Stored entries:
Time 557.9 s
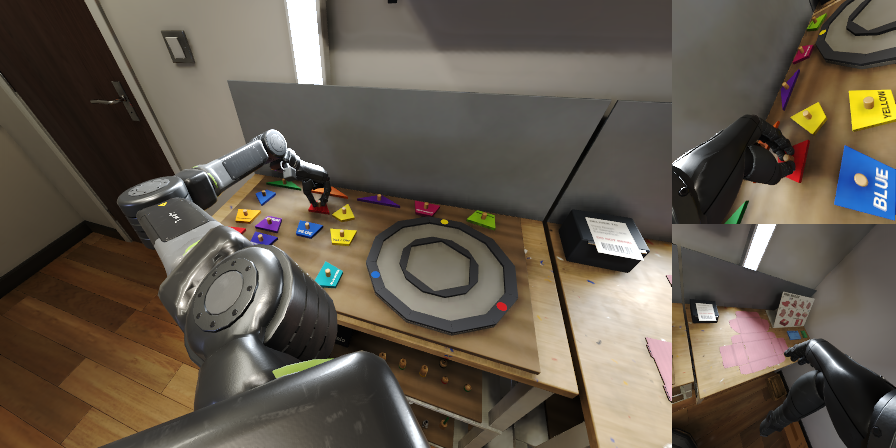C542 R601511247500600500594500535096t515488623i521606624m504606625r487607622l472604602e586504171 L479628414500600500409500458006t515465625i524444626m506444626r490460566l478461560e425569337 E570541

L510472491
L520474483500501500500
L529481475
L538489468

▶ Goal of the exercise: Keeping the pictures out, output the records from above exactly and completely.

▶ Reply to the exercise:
Time 557.9 s
C542 R601511247500600500594500535096t515488623i521606624m504606625r487607622l472604602e586504171 L479628414500600500409500458006t515465625i524444626m506444626r490460566l478461560e425569337 E570541

L510472491
L520474483500501500500
L529481475
L538489468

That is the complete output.